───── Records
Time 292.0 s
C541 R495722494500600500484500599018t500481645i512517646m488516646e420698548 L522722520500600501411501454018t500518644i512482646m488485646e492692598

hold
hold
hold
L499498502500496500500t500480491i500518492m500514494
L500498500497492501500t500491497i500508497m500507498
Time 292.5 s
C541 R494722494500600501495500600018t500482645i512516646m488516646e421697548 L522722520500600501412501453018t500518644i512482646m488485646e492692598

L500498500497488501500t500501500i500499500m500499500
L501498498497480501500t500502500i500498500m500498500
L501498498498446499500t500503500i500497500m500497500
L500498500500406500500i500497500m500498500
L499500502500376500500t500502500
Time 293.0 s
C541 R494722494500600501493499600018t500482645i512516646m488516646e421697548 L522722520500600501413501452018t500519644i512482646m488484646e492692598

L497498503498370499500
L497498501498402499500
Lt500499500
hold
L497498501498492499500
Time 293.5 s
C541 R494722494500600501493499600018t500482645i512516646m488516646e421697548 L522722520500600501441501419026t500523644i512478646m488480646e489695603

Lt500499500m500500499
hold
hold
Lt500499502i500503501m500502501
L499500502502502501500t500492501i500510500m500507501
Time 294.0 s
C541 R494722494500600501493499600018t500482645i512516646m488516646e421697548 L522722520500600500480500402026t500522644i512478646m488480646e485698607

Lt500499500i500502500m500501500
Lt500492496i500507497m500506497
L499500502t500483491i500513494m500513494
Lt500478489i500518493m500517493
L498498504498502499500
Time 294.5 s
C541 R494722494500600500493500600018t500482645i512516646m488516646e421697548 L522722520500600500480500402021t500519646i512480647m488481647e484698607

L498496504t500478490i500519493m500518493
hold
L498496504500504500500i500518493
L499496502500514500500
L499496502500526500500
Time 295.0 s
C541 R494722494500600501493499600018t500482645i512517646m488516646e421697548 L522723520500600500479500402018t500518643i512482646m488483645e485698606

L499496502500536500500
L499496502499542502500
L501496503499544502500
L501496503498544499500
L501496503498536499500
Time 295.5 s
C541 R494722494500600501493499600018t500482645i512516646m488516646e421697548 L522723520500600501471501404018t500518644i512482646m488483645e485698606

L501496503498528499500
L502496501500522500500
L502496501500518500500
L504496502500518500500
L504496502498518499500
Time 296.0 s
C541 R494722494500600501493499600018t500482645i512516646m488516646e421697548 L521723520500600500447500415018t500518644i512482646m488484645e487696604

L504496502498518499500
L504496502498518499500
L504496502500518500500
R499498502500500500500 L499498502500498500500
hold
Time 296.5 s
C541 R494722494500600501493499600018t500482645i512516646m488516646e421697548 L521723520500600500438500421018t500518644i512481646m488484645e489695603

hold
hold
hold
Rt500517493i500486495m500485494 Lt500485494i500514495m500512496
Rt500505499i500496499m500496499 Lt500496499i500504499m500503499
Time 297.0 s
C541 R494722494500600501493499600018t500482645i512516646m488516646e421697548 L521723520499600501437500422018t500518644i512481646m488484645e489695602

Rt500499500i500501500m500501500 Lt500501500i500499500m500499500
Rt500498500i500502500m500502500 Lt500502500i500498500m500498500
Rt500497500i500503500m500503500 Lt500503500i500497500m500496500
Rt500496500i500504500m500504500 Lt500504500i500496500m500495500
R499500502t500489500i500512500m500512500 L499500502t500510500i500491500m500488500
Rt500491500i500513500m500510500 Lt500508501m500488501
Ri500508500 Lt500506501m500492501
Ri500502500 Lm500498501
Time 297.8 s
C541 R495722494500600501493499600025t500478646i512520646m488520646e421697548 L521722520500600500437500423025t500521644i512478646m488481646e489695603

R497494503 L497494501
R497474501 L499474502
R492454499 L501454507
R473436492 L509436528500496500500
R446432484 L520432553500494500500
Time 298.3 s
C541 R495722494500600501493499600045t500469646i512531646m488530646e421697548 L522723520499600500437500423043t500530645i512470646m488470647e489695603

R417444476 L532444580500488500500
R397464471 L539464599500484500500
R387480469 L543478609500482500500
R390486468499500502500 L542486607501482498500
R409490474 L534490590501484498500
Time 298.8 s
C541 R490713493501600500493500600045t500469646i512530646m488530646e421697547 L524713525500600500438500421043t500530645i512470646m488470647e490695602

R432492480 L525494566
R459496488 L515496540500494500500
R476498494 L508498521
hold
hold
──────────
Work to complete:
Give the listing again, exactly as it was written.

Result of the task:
Time 292.0 s
C541 R495722494500600500484500599018t500481645i512517646m488516646e420698548 L522722520500600501411501454018t500518644i512482646m488485646e492692598

hold
hold
hold
L499498502500496500500t500480491i500518492m500514494
L500498500497492501500t500491497i500508497m500507498
Time 292.5 s
C541 R494722494500600501495500600018t500482645i512516646m488516646e421697548 L522722520500600501412501453018t500518644i512482646m488485646e492692598

L500498500497488501500t500501500i500499500m500499500
L501498498497480501500t500502500i500498500m500498500
L501498498498446499500t500503500i500497500m500497500
L500498500500406500500i500497500m500498500
L499500502500376500500t500502500
Time 293.0 s
C541 R494722494500600501493499600018t500482645i512516646m488516646e421697548 L522722520500600501413501452018t500519644i512482646m488484646e492692598

L497498503498370499500
L497498501498402499500
Lt500499500
hold
L497498501498492499500
Time 293.5 s
C541 R494722494500600501493499600018t500482645i512516646m488516646e421697548 L522722520500600501441501419026t500523644i512478646m488480646e489695603

Lt500499500m500500499
hold
hold
Lt500499502i500503501m500502501
L499500502502502501500t500492501i500510500m500507501
Time 294.0 s
C541 R494722494500600501493499600018t500482645i512516646m488516646e421697548 L522722520500600500480500402026t500522644i512478646m488480646e485698607

Lt500499500i500502500m500501500
Lt500492496i500507497m500506497
L499500502t500483491i500513494m500513494
Lt500478489i500518493m500517493
L498498504498502499500
Time 294.5 s
C541 R494722494500600500493500600018t500482645i512516646m488516646e421697548 L522722520500600500480500402021t500519646i512480647m488481647e484698607

L498496504t500478490i500519493m500518493
hold
L498496504500504500500i500518493
L499496502500514500500
L499496502500526500500
Time 295.0 s
C541 R494722494500600501493499600018t500482645i512517646m488516646e421697548 L522723520500600500479500402018t500518643i512482646m488483645e485698606

L499496502500536500500
L499496502499542502500
L501496503499544502500
L501496503498544499500
L501496503498536499500
Time 295.5 s
C541 R494722494500600501493499600018t500482645i512516646m488516646e421697548 L522723520500600501471501404018t500518644i512482646m488483645e485698606

L501496503498528499500
L502496501500522500500
L502496501500518500500
L504496502500518500500
L504496502498518499500
Time 296.0 s
C541 R494722494500600501493499600018t500482645i512516646m488516646e421697548 L521723520500600500447500415018t500518644i512482646m488484645e487696604

L504496502498518499500
L504496502498518499500
L504496502500518500500
R499498502500500500500 L499498502500498500500
hold
Time 296.5 s
C541 R494722494500600501493499600018t500482645i512516646m488516646e421697548 L521723520500600500438500421018t500518644i512481646m488484645e489695603

hold
hold
hold
Rt500517493i500486495m500485494 Lt500485494i500514495m500512496
Rt500505499i500496499m500496499 Lt500496499i500504499m500503499
Time 297.0 s
C541 R494722494500600501493499600018t500482645i512516646m488516646e421697548 L521723520499600501437500422018t500518644i512481646m488484645e489695602

Rt500499500i500501500m500501500 Lt500501500i500499500m500499500
Rt500498500i500502500m500502500 Lt500502500i500498500m500498500
Rt500497500i500503500m500503500 Lt500503500i500497500m500496500
Rt500496500i500504500m500504500 Lt500504500i500496500m500495500
R499500502t500489500i500512500m500512500 L499500502t500510500i500491500m500488500
Rt500491500i500513500m500510500 Lt500508501m500488501
Ri500508500 Lt500506501m500492501
Ri500502500 Lm500498501
Time 297.8 s
C541 R495722494500600501493499600025t500478646i512520646m488520646e421697548 L521722520500600500437500423025t500521644i512478646m488481646e489695603

R497494503 L497494501
R497474501 L499474502
R492454499 L501454507
R473436492 L509436528500496500500
R446432484 L520432553500494500500
Time 298.3 s
C541 R495722494500600501493499600045t500469646i512531646m488530646e421697548 L522723520499600500437500423043t500530645i512470646m488470647e489695603

R417444476 L532444580500488500500
R397464471 L539464599500484500500
R387480469 L543478609500482500500
R390486468499500502500 L542486607501482498500
R409490474 L534490590501484498500
Time 298.8 s
C541 R490713493501600500493500600045t500469646i512530646m488530646e421697547 L524713525500600500438500421043t500530645i512470646m488470647e490695602

R432492480 L525494566
R459496488 L515496540500494500500
R476498494 L508498521
hold
hold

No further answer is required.